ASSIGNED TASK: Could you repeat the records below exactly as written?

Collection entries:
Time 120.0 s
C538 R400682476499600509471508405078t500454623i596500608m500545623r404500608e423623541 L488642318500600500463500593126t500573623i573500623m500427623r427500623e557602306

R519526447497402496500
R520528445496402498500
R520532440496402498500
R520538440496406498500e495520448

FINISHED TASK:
Time 120.0 s
C538 R400682476499600509471508405078t500454623i596500608m500545623r404500608e423623541 L488642318500600500463500593126t500573623i573500623m500427623r427500623e557602306

R519526447497402496500
R520528445496402498500
R520532440496402498500
R520538440496406498500e495520448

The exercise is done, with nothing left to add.